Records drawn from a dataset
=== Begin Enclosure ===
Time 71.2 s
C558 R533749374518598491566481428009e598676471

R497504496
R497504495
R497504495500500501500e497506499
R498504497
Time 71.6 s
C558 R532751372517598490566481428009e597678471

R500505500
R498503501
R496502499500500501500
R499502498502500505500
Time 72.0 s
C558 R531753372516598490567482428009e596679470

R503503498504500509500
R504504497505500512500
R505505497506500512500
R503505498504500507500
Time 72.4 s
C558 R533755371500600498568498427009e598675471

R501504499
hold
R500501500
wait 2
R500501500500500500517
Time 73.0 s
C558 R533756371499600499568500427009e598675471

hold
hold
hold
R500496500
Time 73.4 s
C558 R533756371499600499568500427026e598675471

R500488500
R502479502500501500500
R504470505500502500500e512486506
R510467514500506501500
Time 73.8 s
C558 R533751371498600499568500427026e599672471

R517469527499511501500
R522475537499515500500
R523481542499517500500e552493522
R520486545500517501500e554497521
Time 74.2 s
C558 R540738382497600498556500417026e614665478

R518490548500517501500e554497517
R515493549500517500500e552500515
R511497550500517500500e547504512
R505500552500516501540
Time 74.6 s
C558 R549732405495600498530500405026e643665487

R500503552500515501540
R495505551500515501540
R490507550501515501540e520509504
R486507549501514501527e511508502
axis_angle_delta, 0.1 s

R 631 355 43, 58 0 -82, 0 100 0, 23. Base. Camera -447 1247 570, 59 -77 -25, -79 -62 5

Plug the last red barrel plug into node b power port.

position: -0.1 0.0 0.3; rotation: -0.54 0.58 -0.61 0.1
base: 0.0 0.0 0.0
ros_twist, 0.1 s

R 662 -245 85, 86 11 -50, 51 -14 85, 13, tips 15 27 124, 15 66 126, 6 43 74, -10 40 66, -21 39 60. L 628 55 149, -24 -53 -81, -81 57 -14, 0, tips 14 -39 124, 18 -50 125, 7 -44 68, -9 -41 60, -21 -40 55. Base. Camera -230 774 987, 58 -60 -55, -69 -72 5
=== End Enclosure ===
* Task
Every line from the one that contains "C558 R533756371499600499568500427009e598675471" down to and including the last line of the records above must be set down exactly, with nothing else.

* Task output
C558 R533756371499600499568500427009e598675471

hold
hold
hold
R500496500
Time 73.4 s
C558 R533756371499600499568500427026e598675471

R500488500
R502479502500501500500
R504470505500502500500e512486506
R510467514500506501500
Time 73.8 s
C558 R533751371498600499568500427026e599672471

R517469527499511501500
R522475537499515500500
R523481542499517500500e552493522
R520486545500517501500e554497521
Time 74.2 s
C558 R540738382497600498556500417026e614665478

R518490548500517501500e554497517
R515493549500517500500e552500515
R511497550500517500500e547504512
R505500552500516501540
Time 74.6 s
C558 R549732405495600498530500405026e643665487

R500503552500515501540
R495505551500515501540
R490507550501515501540e520509504
R486507549501514501527e511508502
axis_angle_delta, 0.1 s

R 631 355 43, 58 0 -82, 0 100 0, 23. Base. Camera -447 1247 570, 59 -77 -25, -79 -62 5

Plug the last red barrel plug into node b power port.

position: -0.1 0.0 0.3; rotation: -0.54 0.58 -0.61 0.1
base: 0.0 0.0 0.0
ros_twist, 0.1 s

R 662 -245 85, 86 11 -50, 51 -14 85, 13, tips 15 27 124, 15 66 126, 6 43 74, -10 40 66, -21 39 60. L 628 55 149, -24 -53 -81, -81 57 -14, 0, tips 14 -39 124, 18 -50 125, 7 -44 68, -9 -41 60, -21 -40 55. Base. Camera -230 774 987, 58 -60 -55, -69 -72 5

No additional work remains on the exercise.